LAYTON -- When Kohei Masuyama first heard about the earthquake that hit Japan on March 11, he did not take it too seriously.

After all, he experienced several earthquakes in his hometown of Shinagawa, just outside Tokyo.

But when he started watching the video clips on the Internet, he got worried. After calling his family, he was relieved to hear they were safe.

"In Tokyo, it wasn't as bad compared to the other areas," said Masuyama, 17. "But it was still pretty affected by the earthquake."

The National Police Agency has confirmed 14,755 deaths in the earthquake and resulting tsunami, while 5,279 people were injured and 10,706 people are still missing.

Masuyama wanted to do something to help, so he approached Layton Christian Academy's student body President Andrew Griffin with an idea.

What resulted was a check for $1,182.05, which the school presented to the American Red Cross during a school assembly Wednesday.

"It's hard for me to hold back the tears," said Fred Henderson, an emergency services director who accepted the check from LCA at the assembly. "It's amazing to think about what these kids have done."

Henderson said the American Red Cross has donated $133 million to the relief effort in Japan so far.

Fortunately for Masuyama, the worst thing that happened to his family was that his mother, a schoolteacher, had to stay at the school overnight because the subway was not running.

When the earthquake hit, Masuyama's mother took her students outside of the school in case the building collapsed. Masuyama said his mother could hardly stand up because the ground was shaking so violently.

Masuyama is one of six foreign exchange students from Japan going to school at LCA. Those students are not the only ones at the school who have ties to Japan.

"A lot of us have friends and family over there for military purposes, so we all wanted to help," said Griffin, an 18-year-old senior.

First, student body officers began collecting money from other students.

While that worked well, Griffin said, they wanted to do something bigger, so after the new plan was cleared with school officials, students who donated $2 were allowed to wear jeans and a red T-shirt, rather than the school uniform, to school on a specific day.

"I think they did an outstanding job of coming up with everything that they needed to do," said Principal Tony Hembrock. "They were looking at all their opportunities and resources to raise money."

Nearly all of the students, from kindergarten through high school, participated in the fundraiser. They wore red again Wednesday to symbolize what they had accomplished.

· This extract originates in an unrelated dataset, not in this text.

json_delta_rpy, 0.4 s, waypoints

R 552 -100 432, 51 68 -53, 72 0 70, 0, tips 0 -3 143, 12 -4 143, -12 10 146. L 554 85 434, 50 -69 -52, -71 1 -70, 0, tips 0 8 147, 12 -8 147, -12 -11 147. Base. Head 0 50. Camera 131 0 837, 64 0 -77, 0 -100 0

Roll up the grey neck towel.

Griffin said he hopes the fundraiser will be an example of what the students should be doing.

"We are a Christian school, and that's what we are all about."

Masuyama will complete his year at LCA this month and return to Japan on May 29. When he leaves, he will have learned many lessons, but perhaps none will be bigger than the lesson he learned in the past month.

"We never know when and where tragedy will hit," Masuyama said.

"It's good to know that, no matter what, people get together and help each other."

Watch the assembly here.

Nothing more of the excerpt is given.